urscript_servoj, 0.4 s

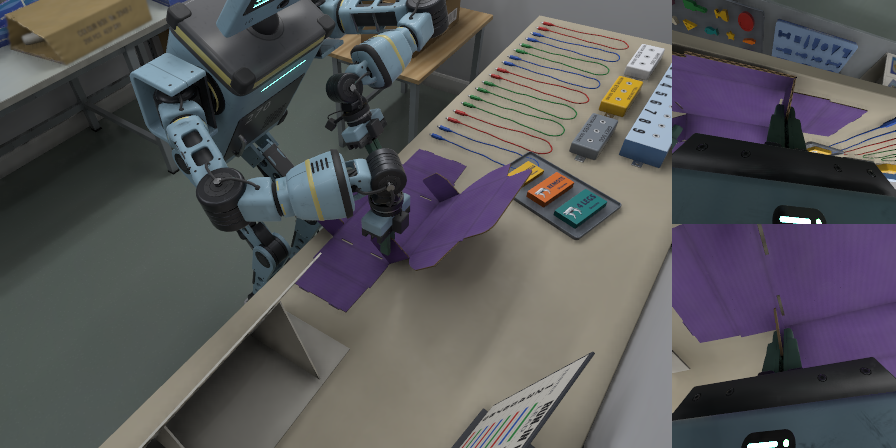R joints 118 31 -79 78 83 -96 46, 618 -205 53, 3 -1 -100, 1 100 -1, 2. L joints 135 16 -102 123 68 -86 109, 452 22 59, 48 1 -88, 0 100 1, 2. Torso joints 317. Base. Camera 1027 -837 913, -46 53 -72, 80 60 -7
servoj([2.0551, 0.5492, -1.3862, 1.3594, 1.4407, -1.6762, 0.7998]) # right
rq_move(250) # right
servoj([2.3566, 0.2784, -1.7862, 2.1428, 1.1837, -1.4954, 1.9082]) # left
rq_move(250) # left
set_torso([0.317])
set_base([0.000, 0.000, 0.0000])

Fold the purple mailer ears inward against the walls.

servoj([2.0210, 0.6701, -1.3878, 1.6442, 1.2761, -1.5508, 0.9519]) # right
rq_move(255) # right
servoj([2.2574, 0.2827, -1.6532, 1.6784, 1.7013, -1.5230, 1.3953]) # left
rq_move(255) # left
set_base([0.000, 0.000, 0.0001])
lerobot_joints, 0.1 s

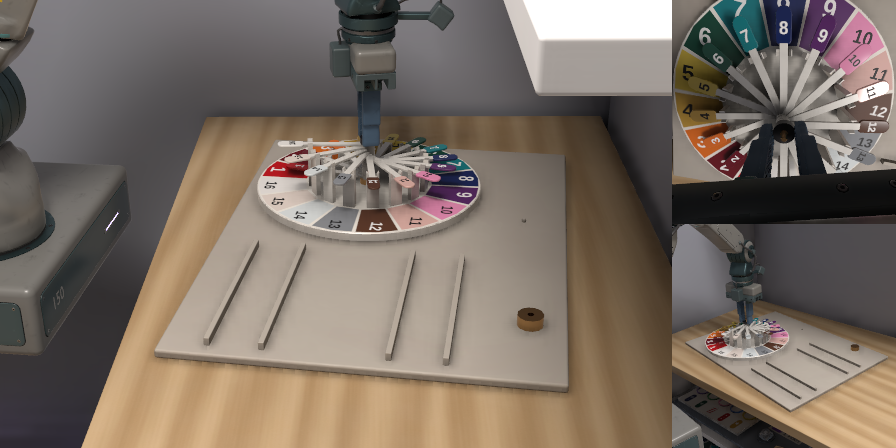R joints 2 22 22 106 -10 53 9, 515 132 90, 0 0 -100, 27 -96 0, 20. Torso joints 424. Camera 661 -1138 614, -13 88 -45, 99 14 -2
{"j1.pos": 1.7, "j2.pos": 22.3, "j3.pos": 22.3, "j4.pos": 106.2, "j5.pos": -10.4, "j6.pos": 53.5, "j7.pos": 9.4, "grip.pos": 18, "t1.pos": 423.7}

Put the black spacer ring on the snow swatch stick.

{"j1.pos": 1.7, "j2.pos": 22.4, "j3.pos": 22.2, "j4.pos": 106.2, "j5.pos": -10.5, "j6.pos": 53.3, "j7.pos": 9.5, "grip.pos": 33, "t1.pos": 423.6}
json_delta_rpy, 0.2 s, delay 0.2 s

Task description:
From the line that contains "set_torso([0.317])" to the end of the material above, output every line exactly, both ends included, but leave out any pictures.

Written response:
set_torso([0.317])
set_base([0.000, 0.000, 0.0000])

Fold the purple mailer ears inward against the walls.

servoj([2.0210, 0.6701, -1.3878, 1.6442, 1.2761, -1.5508, 0.9519]) # right
rq_move(255) # right
servoj([2.2574, 0.2827, -1.6532, 1.6784, 1.7013, -1.5230, 1.3953]) # left
rq_move(255) # left
set_base([0.000, 0.000, 0.0001])
lerobot_joints, 0.1 s

R joints 2 22 22 106 -10 53 9, 515 132 90, 0 0 -100, 27 -96 0, 20. Torso joints 424. Camera 661 -1138 614, -13 88 -45, 99 14 -2
{"j1.pos": 1.7, "j2.pos": 22.3, "j3.pos": 22.3, "j4.pos": 106.2, "j5.pos": -10.4, "j6.pos": 53.5, "j7.pos": 9.4, "grip.pos": 18, "t1.pos": 423.7}

Put the black spacer ring on the snow swatch stick.

{"j1.pos": 1.7, "j2.pos": 22.4, "j3.pos": 22.2, "j4.pos": 106.2, "j5.pos": -10.5, "j6.pos": 53.3, "j7.pos": 9.5, "grip.pos": 33, "t1.pos": 423.6}
json_delta_rpy, 0.2 s, delay 0.2 s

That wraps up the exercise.